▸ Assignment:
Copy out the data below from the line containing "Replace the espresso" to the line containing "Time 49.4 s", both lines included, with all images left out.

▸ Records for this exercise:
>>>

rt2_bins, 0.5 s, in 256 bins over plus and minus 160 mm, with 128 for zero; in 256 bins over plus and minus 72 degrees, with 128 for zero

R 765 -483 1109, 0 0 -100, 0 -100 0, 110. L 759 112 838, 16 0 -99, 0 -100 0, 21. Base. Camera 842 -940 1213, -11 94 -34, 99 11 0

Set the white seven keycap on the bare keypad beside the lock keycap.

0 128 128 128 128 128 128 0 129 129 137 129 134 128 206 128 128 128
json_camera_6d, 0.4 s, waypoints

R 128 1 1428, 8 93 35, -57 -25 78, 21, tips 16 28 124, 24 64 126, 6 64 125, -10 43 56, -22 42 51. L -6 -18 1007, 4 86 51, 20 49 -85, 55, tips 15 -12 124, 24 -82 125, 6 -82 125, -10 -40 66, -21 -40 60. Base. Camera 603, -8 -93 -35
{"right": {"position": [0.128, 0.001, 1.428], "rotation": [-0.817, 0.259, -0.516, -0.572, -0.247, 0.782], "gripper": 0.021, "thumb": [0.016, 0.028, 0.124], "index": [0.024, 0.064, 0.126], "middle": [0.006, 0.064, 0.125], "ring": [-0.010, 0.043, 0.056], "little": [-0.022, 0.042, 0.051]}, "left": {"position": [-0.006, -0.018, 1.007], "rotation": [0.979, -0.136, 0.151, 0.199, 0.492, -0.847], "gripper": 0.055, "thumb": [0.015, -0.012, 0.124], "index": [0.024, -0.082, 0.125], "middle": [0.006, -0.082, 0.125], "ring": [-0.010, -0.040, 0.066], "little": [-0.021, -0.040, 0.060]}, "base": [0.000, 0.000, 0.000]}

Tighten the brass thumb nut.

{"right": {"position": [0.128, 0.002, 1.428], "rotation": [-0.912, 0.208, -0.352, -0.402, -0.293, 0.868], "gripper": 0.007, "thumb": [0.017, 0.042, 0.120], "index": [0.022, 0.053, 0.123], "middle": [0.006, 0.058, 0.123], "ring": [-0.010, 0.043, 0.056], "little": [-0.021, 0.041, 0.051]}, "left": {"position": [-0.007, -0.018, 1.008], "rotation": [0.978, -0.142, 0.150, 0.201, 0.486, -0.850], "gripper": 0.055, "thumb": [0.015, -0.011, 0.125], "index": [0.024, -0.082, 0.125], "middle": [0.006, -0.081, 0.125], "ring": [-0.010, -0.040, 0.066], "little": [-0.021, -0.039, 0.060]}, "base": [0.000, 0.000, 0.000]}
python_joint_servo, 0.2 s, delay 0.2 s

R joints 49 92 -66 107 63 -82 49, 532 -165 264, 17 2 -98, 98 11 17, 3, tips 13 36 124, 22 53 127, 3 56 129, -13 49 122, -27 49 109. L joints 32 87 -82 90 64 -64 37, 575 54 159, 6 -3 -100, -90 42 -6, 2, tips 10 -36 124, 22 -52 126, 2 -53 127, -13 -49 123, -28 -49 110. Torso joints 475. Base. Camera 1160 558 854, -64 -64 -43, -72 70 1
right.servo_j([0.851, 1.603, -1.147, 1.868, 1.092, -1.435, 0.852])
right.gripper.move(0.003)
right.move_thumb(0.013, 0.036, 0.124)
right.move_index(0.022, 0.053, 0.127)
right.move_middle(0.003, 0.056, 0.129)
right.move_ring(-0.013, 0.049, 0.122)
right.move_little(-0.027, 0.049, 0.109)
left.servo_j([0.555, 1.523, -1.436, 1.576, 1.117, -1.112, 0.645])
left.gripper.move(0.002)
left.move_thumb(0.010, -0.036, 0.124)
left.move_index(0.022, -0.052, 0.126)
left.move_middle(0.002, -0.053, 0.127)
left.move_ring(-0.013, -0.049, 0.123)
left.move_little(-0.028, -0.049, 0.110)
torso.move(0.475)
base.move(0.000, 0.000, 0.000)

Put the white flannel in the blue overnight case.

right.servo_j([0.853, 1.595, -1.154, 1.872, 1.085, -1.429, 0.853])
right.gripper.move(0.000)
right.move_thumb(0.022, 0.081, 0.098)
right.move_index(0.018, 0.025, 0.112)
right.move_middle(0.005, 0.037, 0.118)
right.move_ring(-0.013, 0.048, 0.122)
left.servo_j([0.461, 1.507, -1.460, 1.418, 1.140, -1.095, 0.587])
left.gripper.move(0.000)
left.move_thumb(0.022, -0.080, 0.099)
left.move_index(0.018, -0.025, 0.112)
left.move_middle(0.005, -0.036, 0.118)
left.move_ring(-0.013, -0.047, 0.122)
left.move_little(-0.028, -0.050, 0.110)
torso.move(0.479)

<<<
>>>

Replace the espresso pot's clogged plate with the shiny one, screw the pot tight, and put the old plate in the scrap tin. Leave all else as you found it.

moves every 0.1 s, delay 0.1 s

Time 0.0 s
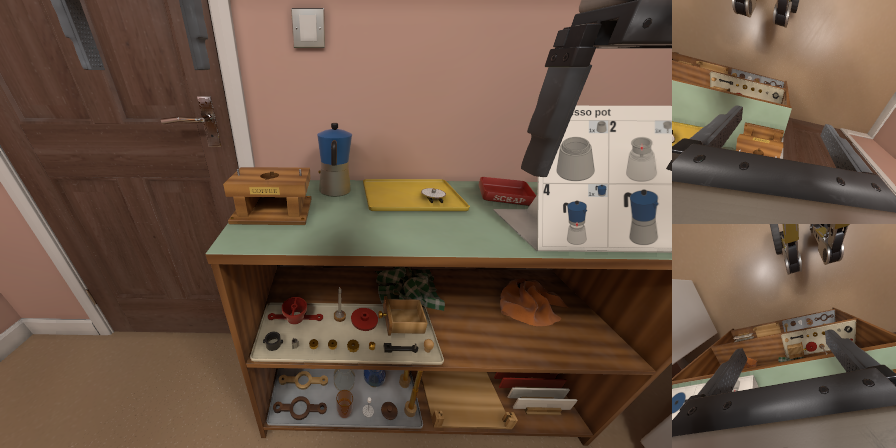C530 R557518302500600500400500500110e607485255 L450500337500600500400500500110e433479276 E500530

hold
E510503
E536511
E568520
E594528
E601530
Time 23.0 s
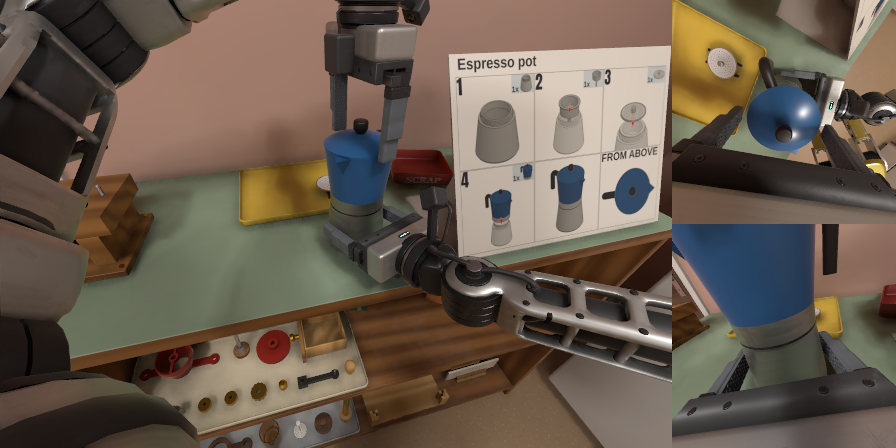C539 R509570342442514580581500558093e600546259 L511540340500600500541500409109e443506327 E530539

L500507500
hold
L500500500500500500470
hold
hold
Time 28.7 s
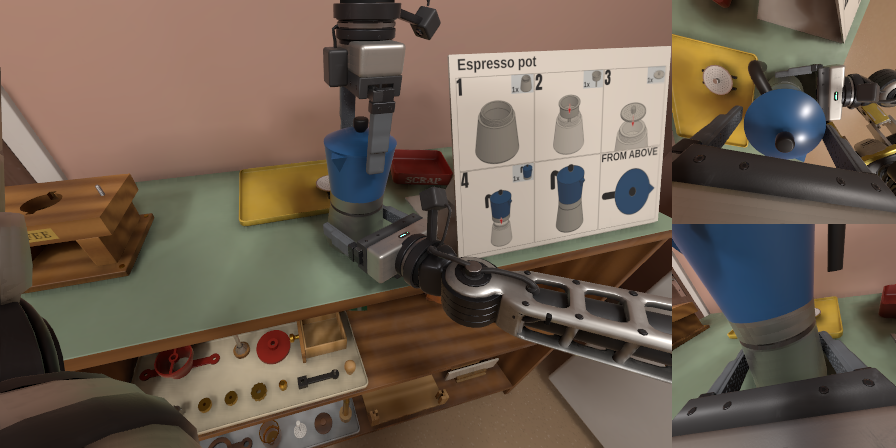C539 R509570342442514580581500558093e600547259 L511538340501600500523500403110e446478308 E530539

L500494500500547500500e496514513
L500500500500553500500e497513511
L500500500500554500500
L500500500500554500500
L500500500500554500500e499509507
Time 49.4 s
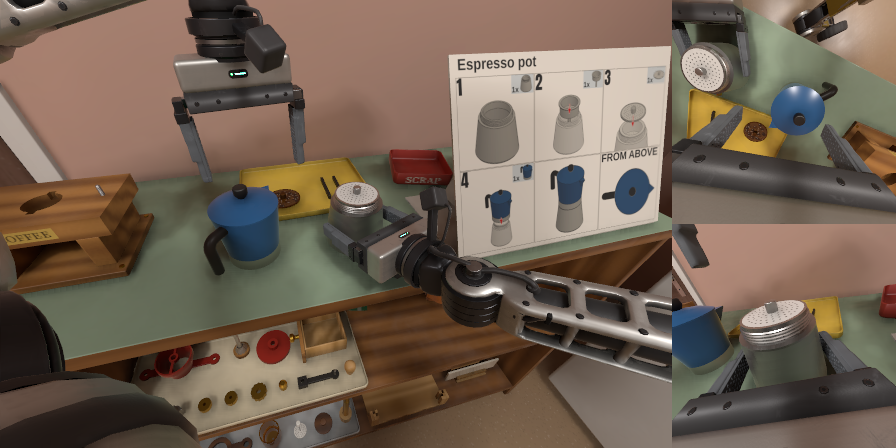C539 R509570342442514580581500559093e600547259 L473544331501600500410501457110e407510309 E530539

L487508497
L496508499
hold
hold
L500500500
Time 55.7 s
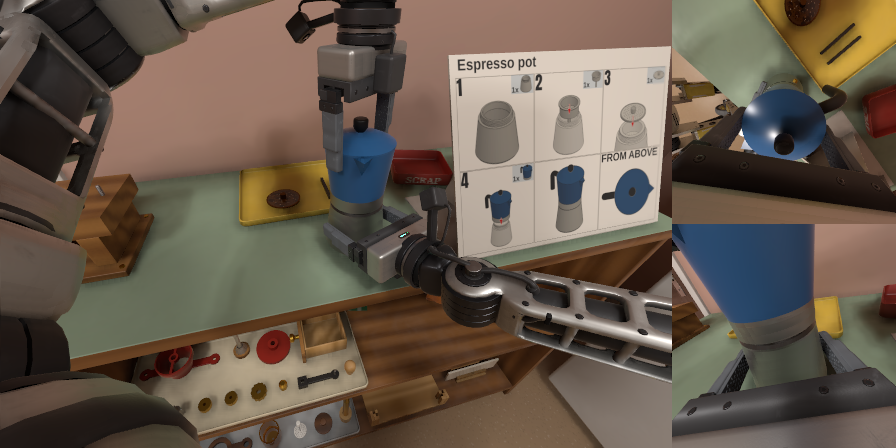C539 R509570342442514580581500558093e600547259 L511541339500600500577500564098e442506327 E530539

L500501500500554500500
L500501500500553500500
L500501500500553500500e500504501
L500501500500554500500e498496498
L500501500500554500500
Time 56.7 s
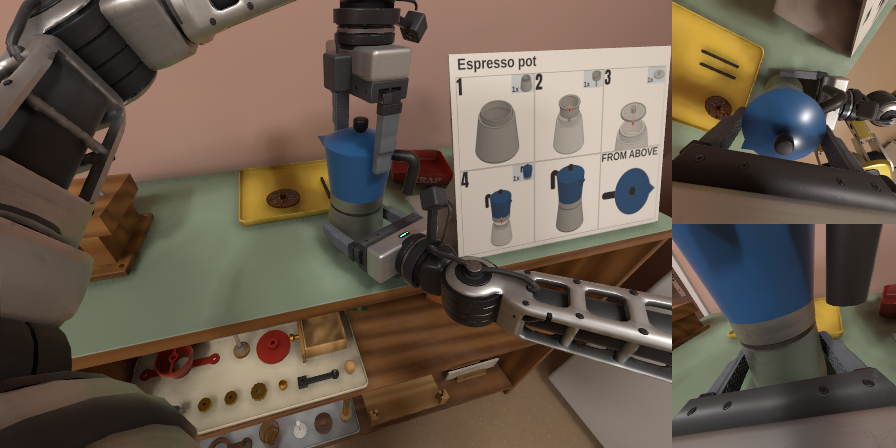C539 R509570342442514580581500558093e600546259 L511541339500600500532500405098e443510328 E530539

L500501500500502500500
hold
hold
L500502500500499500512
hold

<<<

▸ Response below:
Replace the espresso pot's clogged plate with the shiny one, screw the pot tight, and put the old plate in the scrap tin. Leave all else as you found it.

moves every 0.1 s, delay 0.1 s

Time 0.0 s
C530 R557518302500600500400500500110e607485255 L450500337500600500400500500110e433479276 E500530

hold
E510503
E536511
E568520
E594528
E601530
Time 23.0 s
C539 R509570342442514580581500558093e600546259 L511540340500600500541500409109e443506327 E530539

L500507500
hold
L500500500500500500470
hold
hold
Time 28.7 s
C539 R509570342442514580581500558093e600547259 L511538340501600500523500403110e446478308 E530539

L500494500500547500500e496514513
L500500500500553500500e497513511
L500500500500554500500
L500500500500554500500
L500500500500554500500e499509507
Time 49.4 s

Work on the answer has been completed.